The win came for a film that had already rewritten the record books. Sinners entered Sunday night as the most nominated film in Academy Awards history with 16 nominations, and Coogler’s screenplay victory added the most personal chapter yet to what has become one of the most remarkable stories of this entire awards season.
The man behind one of Hollywood’s most extraordinary careers
What makes Coogler’s journey to this Oscar podium so compelling is how consistently he has delivered while operating at the highest levels of the industry on his own terms. He burst onto the scene with Fruitvale Station in 2013, a debut feature made for just $900,000 that won the Grand Jury Prize and the Audience Award at Sundance before moving audiences and critics worldwide. He followed that with Creed in 2015, a film that revived one of Hollywood’s most beloved franchises while simultaneously establishing him as a director capable of blending commercial appeal with genuine emotional depth.
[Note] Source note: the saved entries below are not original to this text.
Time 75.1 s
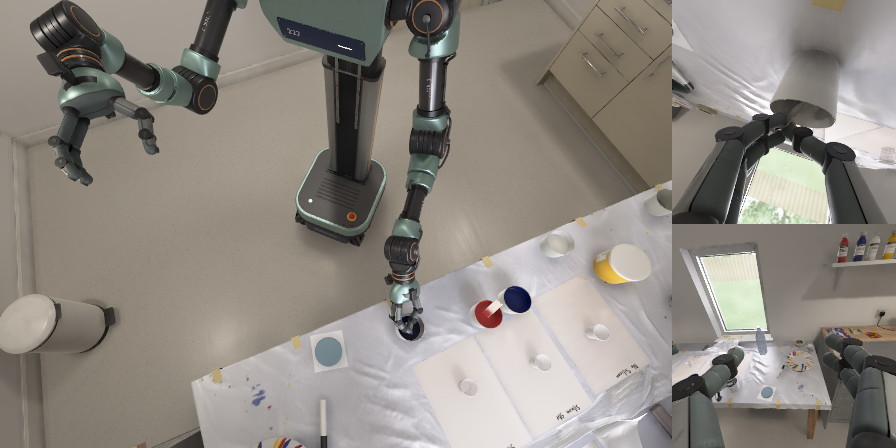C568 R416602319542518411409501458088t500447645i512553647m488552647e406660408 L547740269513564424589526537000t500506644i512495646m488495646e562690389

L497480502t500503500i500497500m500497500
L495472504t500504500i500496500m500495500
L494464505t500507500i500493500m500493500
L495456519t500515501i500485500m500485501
Then came Black Panther in 2018, a cultural phenomenon that became the first superhero film ever nominated for best picture at the Academy Awards and grossed over $1.3 billion worldwide. Coogler did not just make a successful film — he made history, delivering a movie that meant something profound to audiences who had never before seen themselves centered in that kind of story at that scale.
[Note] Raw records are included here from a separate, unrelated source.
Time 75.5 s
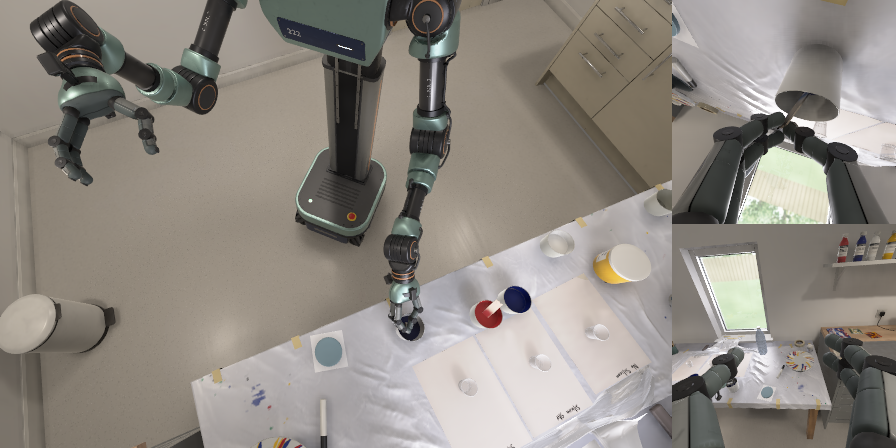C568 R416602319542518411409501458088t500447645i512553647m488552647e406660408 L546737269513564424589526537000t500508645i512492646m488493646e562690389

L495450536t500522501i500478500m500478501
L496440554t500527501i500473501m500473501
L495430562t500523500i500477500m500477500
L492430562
Through it all, he has remained rooted in the values and the community that shaped him, never losing sight of where he came from.
A speech as honest and human as the man himself
Coogler took the stage visibly nervous and immediately endearing, joking that he needed the room to sit down quickly because he grew up in Oakland and Richmond, California — where people, he cheerfully admitted, can talk a lot. It was a warm and completely genuine opening that set the tone for everything that followed.
He thanked the Academy, his fellow nominees, and Warner Brothers before asking his cast and crew to stand so the room could acknowledge them properly. He singled out producers Sev and Zinzi Coogler as the best in the world, then turned to his wife Zinzi with words that drew an audible reaction from the audience telling her that every day he gets to spend with her is better than the one that came before it.
The moment that stopped the room
The most quietly devastating part of Coogler’s speech came at the very end, when he turned his attention to his children watching from home. He apologized for the time his work had taken him away from them, told them he loved them more than anything, and then offered them something to hold onto for the rest of their lives.
He told them that memories are all we have, that he hoped he had given them great ones, and that when they are blessed to live long lives and he becomes just a memory, he wanted them to remember one thing above all else — that he loved them more than anything in this world.
The room was silent in the best possible way.
Ryan Coogler is the first filmmaker in Academy Awards history to have his debut film, a superhero blockbuster, and a record-setting original work all leave lasting marks on the cultural conversation of their respective eras. On Sunday night, the Academy finally caught up with what the rest of the world already knew.